Aims Recent observations have raised concerns regarding the activation of the renin-angiotensin system and the development of atrial fibrillation (AF). Some initial studies indicated an association between an angiotensin-converting enzyme insertion/deletion (ACE I/D) polymorphism and AF, however, the results have been inconsistent. Our aim was to perform a meta-analysis of relevant studies to assess the validity of this association. Methods and results PubMed, Cochrane clinical trials database, and EMBASE were searched through July 2009, and a manual search was also performed. Of the 68 initially identified studies, 18 case-control studies with 7577 patients were finally analysed. No statistically significant associations were found between the ACE I/D polymorphism and AF risk in the genetic additive model and dominant model, whereas a significant association was observed in the recessive model. A significant heterogeneity between individual studies was evident in all three models.

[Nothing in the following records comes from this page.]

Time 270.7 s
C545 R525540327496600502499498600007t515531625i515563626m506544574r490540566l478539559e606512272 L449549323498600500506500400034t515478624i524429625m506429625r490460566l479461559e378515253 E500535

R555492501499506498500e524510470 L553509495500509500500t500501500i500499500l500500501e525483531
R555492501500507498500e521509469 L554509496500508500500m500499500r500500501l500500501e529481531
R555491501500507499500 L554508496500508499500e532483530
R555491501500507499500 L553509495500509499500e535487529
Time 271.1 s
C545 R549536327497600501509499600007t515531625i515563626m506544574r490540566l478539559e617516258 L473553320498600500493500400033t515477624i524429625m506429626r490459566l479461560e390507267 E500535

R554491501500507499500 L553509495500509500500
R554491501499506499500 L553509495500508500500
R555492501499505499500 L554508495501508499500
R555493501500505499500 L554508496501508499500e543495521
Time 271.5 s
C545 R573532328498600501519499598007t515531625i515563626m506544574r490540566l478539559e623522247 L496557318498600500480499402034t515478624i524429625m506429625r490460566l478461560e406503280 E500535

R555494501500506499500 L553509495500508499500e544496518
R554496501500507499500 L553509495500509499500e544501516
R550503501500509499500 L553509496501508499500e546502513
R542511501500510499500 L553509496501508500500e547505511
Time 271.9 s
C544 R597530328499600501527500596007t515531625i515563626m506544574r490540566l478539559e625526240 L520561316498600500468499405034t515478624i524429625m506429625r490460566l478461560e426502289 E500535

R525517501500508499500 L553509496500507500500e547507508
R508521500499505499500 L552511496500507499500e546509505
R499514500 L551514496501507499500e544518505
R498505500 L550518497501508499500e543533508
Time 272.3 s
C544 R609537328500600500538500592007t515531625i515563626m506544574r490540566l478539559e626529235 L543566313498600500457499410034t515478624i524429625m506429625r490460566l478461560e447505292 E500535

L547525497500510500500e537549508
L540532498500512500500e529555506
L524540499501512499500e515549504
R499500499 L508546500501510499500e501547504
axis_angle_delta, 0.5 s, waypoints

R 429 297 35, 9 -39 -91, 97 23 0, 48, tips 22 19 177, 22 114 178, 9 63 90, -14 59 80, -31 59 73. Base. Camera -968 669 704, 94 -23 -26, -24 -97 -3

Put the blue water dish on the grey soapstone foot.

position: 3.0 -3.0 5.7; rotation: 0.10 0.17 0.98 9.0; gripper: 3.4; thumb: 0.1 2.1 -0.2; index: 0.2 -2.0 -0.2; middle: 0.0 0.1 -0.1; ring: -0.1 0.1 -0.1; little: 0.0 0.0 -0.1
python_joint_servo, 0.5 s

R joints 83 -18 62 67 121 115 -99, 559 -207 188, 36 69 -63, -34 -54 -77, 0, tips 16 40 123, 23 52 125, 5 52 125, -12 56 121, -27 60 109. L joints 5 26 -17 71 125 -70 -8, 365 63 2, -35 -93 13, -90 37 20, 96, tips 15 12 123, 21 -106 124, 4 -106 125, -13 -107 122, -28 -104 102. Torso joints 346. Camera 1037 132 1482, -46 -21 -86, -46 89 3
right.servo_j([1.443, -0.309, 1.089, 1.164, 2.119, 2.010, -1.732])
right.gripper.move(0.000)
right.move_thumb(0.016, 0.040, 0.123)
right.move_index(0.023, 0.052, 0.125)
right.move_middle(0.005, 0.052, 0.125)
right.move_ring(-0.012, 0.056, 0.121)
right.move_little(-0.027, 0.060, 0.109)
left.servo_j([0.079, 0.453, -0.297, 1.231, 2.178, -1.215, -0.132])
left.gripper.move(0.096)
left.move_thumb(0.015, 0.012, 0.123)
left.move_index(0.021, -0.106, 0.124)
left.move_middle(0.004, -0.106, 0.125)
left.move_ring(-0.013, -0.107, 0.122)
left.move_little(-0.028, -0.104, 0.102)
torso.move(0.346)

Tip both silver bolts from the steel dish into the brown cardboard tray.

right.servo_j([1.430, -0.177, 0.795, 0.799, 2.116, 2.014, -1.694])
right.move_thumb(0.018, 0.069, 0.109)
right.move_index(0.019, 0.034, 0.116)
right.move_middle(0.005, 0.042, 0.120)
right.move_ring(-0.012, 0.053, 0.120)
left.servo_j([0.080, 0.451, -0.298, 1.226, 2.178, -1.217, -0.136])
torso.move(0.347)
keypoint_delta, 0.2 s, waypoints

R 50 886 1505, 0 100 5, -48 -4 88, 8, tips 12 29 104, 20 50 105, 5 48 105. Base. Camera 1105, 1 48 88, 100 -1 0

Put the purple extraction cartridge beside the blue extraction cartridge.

Subgroup analyses showed a strong association between the ACE I/D polymorphism and hypertensive AF without significant heterogeneity. Conclusion Our meta-analysis suggests that there is insufficient evidence to demonstrate an association between ACE I/D polymorphism and AF risk. However, there seems to be a significant association between ACE I/D gene polymorphic variation and AF in patients with hypertension. Additional studies are warranted to further explore this association in ethnically diverse populations and varied cardiovascular substrates.